Proposed model of inflammation-enhanced metastasis. Under normal physiological conditions (steady state), lungs exhibit sparse neutrophil counts and abundant intact and functional Tsp-1. Inflammation in the lungs causes enhanced influx of BM-derived neutrophils, which are the first responders at the infection site.
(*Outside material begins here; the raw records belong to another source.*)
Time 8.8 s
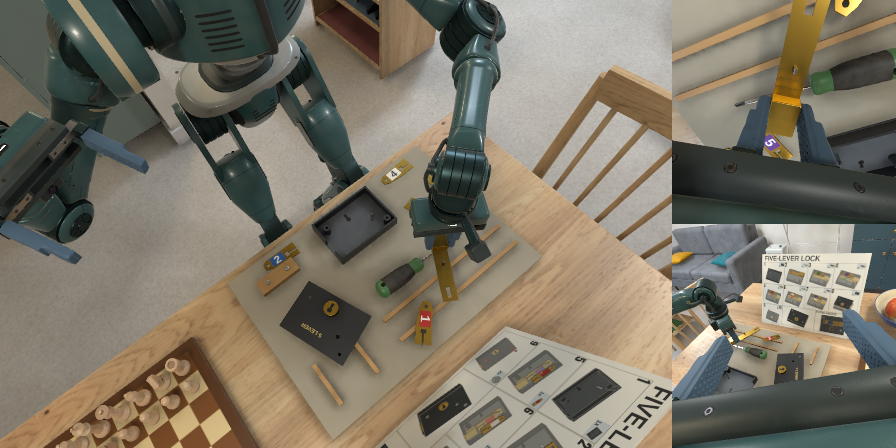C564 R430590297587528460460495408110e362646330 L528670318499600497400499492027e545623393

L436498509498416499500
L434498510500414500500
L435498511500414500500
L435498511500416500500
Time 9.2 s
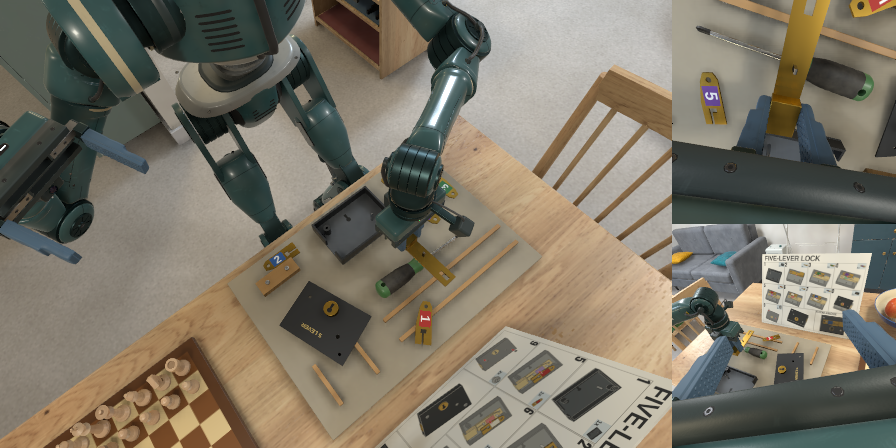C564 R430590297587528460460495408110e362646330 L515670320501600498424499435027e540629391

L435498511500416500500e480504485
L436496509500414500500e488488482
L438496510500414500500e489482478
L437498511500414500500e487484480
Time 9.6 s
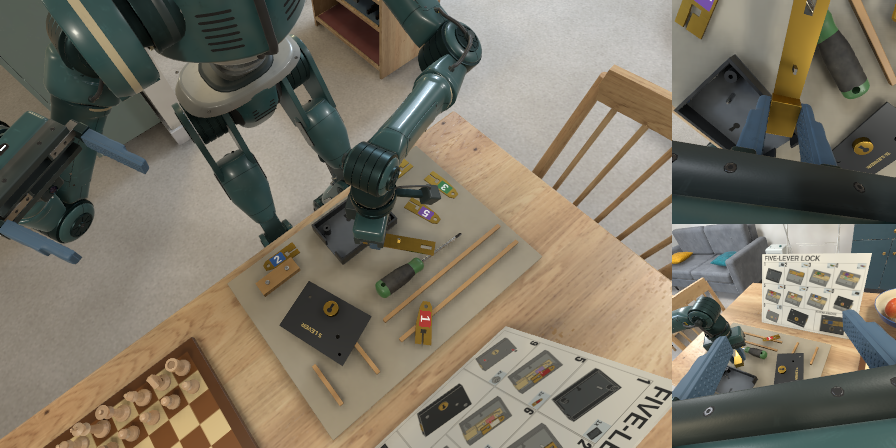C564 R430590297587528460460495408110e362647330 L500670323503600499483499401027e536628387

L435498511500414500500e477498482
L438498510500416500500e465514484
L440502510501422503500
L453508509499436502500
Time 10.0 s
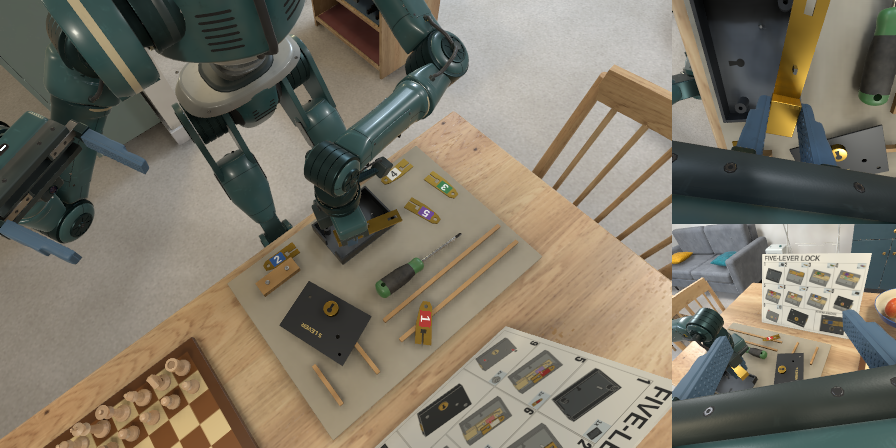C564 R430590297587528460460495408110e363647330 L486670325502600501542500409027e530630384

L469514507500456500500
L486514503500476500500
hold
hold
Activated neutrophils produce potent inflammatory mediators, including IL-1β, TNF-α, IL-6, and Cox-2, and they degranulate their azurophilic granules, releasing the Ser proteases NE and CG. NE and CG degrade Tsp-1, rendering the lung microenvironment conducive to increased metastatic outgrowth. Whether CG and NE also have a non–Tsp-1–mediated role in metastasis is not known and is depicted by a “?”.

Proteases in vivo mediate complete degradation of Tsp-1. (A) Full blot of PBS-challenged and LPS-challenged mouse lungs probed for Tsp-1. Full-length Tsp-1 runs as a double band between 110 kDa and 170 kDa. (B) Tsp-1 blot from Tsp-1^−/− mice is used to determine nonspecific bands, which appear as a result of using a mouse-derived Tsp-1 Ab on mouse lungs and having to use an anti-mouse secondary Ab for detection. Of note, the Tsp-1 Ab clone we use is the Ab-11 clone, which has the ability to recognize the N-terminal heparin-binding domain, the calcium-binding domain, and the collagen type V-binding domain of Tsp-1.

MMTV-PyMT lungs show recruitment of neutrophils and Tsp-1 degradation. (A) Representative flow cytometry-based quantitation of recruited BM-derived cells in the lungs of 10-wk-old FVB/N mice (Ctrl) and 10-wk-old MMTV-PyMT mice. Fold increase is depicted as the percentage of each cell population in LPS-treated lungs compared with the percentage of each cell population in control lungs. The red dotted line represents a fold increase of 1 (n = 3 mice per group). (B) Western blot analysis of Tsp-1 protein in the lungs of FVB/N mice, 10-wk-old MMTV-PyMT mice, and Tsp-1^−/− mice. β-Actin is used as a loading control.